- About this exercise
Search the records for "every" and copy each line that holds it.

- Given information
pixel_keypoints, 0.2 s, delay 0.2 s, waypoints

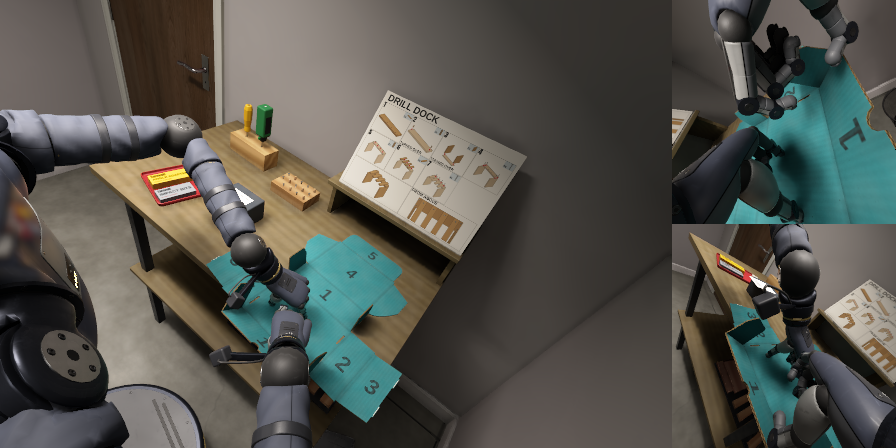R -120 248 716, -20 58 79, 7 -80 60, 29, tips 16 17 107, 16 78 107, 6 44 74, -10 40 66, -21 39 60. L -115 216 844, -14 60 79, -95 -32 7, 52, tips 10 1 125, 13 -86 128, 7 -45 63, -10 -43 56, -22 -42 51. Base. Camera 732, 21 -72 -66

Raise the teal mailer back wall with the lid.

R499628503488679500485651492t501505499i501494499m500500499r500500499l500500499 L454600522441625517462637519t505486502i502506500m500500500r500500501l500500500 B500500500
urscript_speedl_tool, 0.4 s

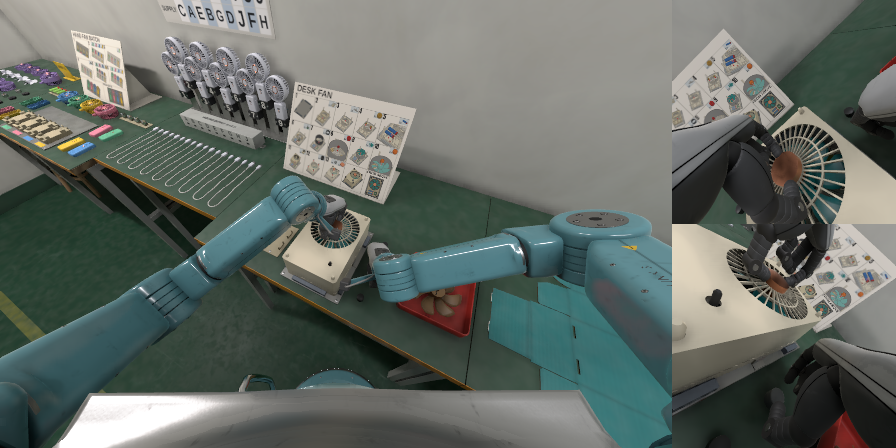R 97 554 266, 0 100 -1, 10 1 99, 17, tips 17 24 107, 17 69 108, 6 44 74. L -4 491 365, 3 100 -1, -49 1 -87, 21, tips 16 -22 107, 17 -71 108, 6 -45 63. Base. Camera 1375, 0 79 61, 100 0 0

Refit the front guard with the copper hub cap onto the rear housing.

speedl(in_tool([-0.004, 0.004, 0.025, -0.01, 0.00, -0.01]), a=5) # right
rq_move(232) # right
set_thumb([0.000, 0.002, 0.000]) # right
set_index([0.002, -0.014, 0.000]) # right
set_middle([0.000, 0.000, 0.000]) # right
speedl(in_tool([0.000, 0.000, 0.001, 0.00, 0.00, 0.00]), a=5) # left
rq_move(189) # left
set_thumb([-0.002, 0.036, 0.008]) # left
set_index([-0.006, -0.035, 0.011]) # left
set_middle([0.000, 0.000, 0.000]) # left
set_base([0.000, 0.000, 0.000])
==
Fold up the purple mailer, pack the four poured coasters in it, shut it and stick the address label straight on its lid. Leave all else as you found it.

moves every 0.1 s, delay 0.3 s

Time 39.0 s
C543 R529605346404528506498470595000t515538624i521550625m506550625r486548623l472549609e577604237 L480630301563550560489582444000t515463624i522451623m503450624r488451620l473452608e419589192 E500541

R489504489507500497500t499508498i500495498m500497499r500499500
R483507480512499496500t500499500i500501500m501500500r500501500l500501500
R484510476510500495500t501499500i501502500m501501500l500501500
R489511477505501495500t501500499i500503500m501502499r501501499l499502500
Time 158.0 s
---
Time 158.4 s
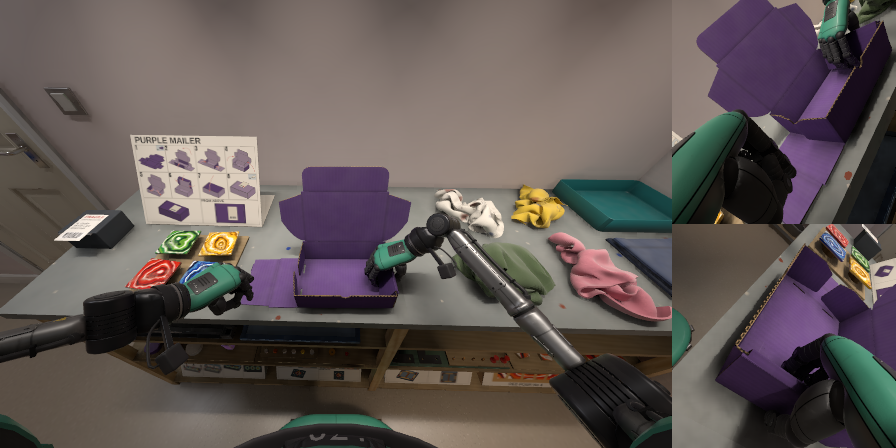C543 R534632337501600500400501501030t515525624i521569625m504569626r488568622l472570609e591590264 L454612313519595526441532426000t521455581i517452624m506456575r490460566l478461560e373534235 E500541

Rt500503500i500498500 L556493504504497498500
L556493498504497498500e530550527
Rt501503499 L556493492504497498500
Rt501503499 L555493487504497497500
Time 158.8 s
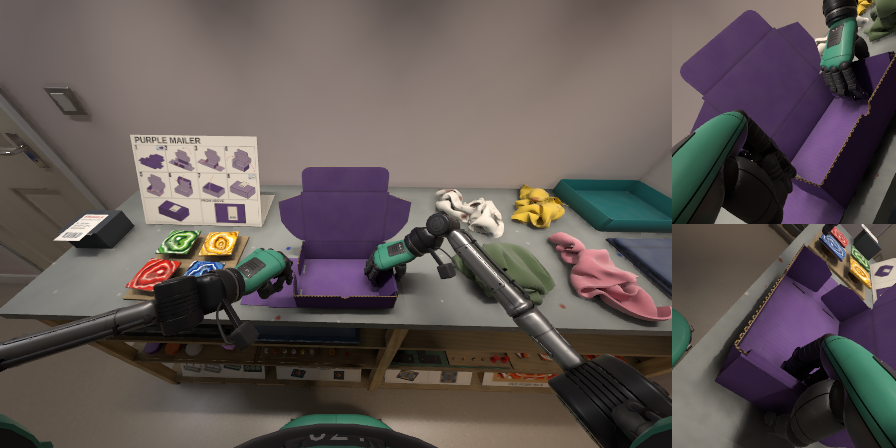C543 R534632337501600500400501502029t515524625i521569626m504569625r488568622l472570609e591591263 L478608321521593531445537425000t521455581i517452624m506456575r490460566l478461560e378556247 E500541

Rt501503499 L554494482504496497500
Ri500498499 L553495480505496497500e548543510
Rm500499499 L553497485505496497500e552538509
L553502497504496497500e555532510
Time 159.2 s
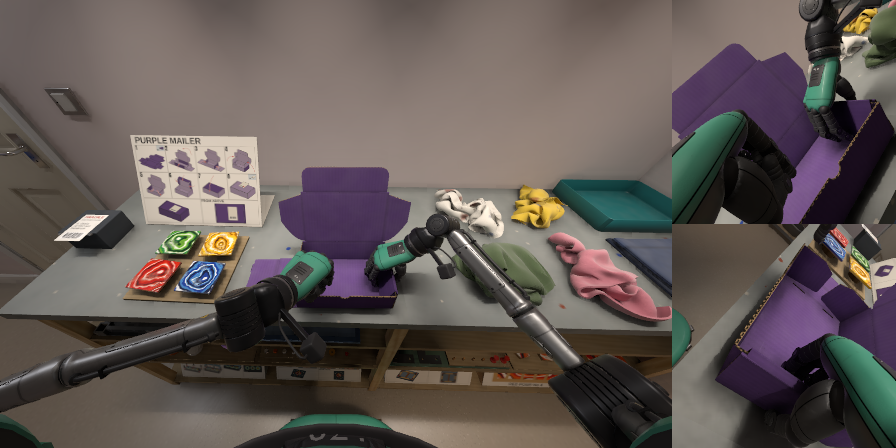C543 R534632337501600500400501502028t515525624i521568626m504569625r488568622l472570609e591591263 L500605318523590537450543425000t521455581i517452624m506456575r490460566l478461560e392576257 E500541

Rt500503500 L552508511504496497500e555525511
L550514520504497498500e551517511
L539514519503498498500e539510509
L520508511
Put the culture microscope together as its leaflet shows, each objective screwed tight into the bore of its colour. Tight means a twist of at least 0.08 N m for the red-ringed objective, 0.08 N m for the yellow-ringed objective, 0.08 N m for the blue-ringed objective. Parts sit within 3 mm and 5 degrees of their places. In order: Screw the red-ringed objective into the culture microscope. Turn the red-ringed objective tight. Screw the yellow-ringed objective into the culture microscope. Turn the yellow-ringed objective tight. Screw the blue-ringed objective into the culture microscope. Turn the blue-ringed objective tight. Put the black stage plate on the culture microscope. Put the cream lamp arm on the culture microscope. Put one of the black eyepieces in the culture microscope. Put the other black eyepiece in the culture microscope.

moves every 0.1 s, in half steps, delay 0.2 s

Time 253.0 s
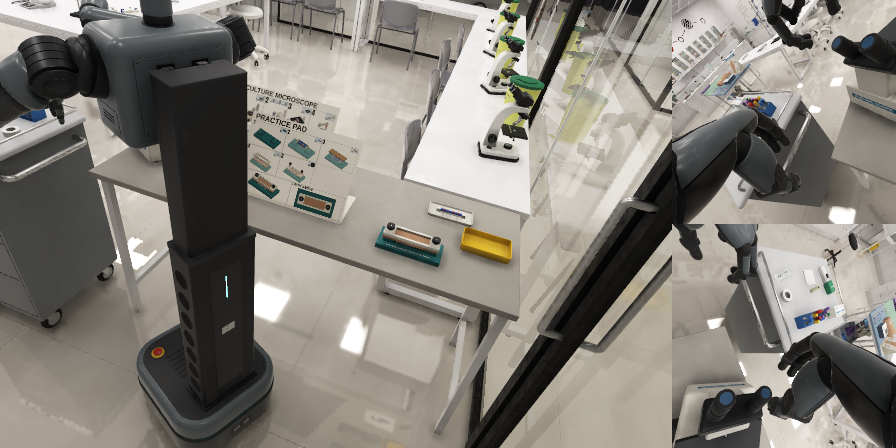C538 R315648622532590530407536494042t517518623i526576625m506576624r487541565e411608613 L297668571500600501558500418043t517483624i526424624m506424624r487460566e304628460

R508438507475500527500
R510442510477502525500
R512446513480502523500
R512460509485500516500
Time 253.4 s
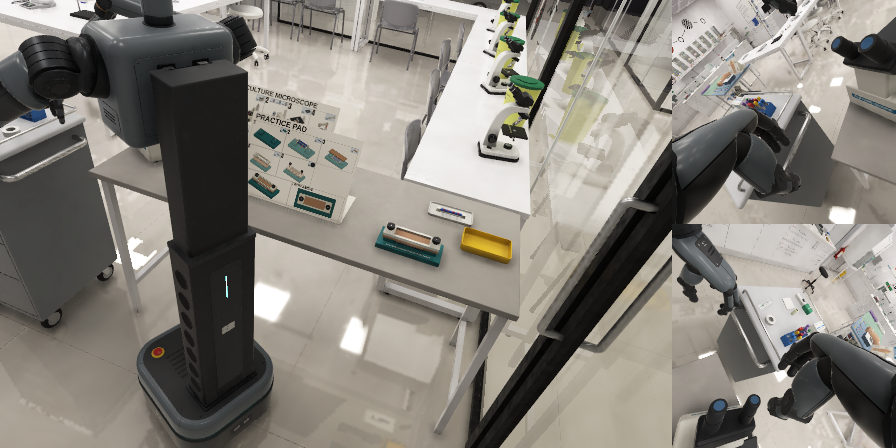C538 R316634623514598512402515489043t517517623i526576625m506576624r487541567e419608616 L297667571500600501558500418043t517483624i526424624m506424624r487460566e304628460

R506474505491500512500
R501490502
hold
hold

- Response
moves every 0.1 s, delay 0.3 s
moves every 0.1 s, in half steps, delay 0.2 s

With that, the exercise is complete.